У меня ноутбук с ОС Win10 и возникла следующая проблема:
Я зашифровал папку, включая все подпапки, с помощью встроенной функции шифрования, которая появляется, если щелкнуть правой кнопкой мыши по папке > Свойства > Дополнительно.
Я переместил подпапку этой папки, содержащую несколько файлов .cpp, на USB-накопитель (FAT32), а оттуда на жесткий диск Linux (EXT3/EXT4), не подозревая, что она все еще зашифрована.
На моем Linux PC я, очевидно, не мог открыть эти файлы, потому что они имели расширение .pfile и были зашифрованы.

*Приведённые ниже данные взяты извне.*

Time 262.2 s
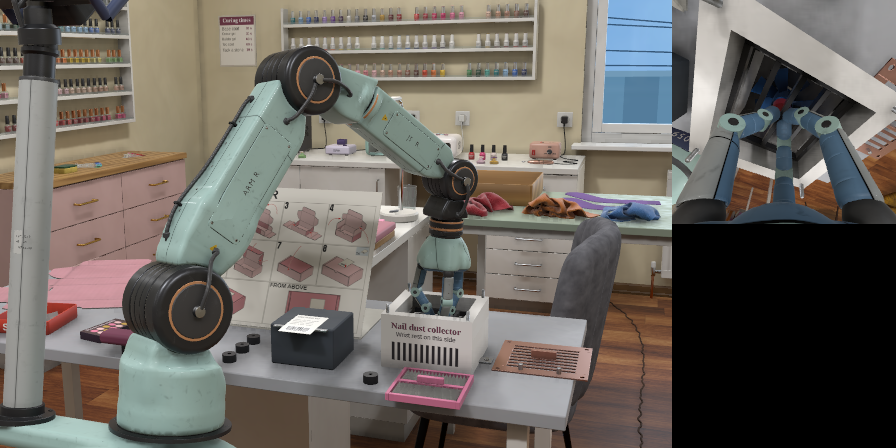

Поэтому я переместил их обратно на USB-накопитель, а оттуда снова на ноутбук.
Однако теперь на ноутбуке я тоже не могу их открыть. Похоже, что Win10 даже не понимает, что они все еще зашифрованы, потому что этот хук в свойствах больше не установлен.
Я выполнил установку с помощью Azure Information Protection-Viewer, но получаю только сообщение об ошибке, что не удается открыть файл filetype(.cpp). (Не знаю точного уведомления об ошибке на английском языке, поскольку у меня не английская версия)
решение1
Похоже, Microsoft использует ранее неиспользуемые поля в записях каталога FAT32, а также, возможно, скрытые записи каталога и трюки с длинными и короткими именами файлов для хранения метаданных EFS в FAT32:
Зашифрованные файлы имеют расширение «.PFILE», а их записи каталога 8.3 хранят дополнительные метаданные. В текущей реализации эти метаданные занимают 6 бит: два бита используются как флаги, а четыре бита используются для хранения размера заполнения.
Дополнительные метаданные хранятся в поле NTByte, которое находится по смещению 12 байт в записи каталога 8.3. Ранее это поле использовалось только для хранения двух флагов, помечающих краткое базовое имя или расширение как строчные буквы (биты № 3 и № 4 соответственно).
Теперь используются и оставшиеся биты. Бит № 0 устанавливается, когда файл зашифрован (он также устанавливается для каталога, когда его вновь созданные файлы должны быть зашифрованы по умолчанию), бит № 1 устанавливается, когда файл начинается с большого заголовка EFS (в противном случае это стандартный заголовок EFS). Другие биты (биты № 2, № 5, № 6 и № 7) используются для хранения размера заполнения (который составляет не более 15 байт, поэтому достаточно 4 бит) – его бит № 0 (LSB) переходит в бит № 2 поля NTByte, бит № 1 – в бит № 5, бит № 2 – в бит № 6, бит № 3 – в бит № 7.
(Источник, см. также указанныйПатент США US10726147B2)
Переместив файлы, а затем вернув их обратно, вы уничтожили специальные метаданные, поскольку Linux о них не знает.
Мне жаль это говорить, но ваши файлы почти наверняка не подлежат восстановлению. Тем не менее, вы можете попытаться угадать скрытые метаданные, в конце концов, существует всего 64 возможных значения. Для этого, однако, потребуется шестнадцатеричный редактор raw disk или пользовательский драйвер файловой системы.
решение2
После нескольких дней поисков я нашел решение,
Проблема в том, что когда вы копируете файлы в Linux и копируете их обратно, метаданные для файлов уничтожаются. Я решаю эту проблему с помощью Disk Editor. Я создаю файл того же размера, шифрую его и копирую на диск FAT32, копирую метаданные для файла, после этого удаляю его и заменяю уничтоженным «.PFILE» и заменяю метаданные.
Спасибо, "Daniel B", ваш ответ мне очень помог.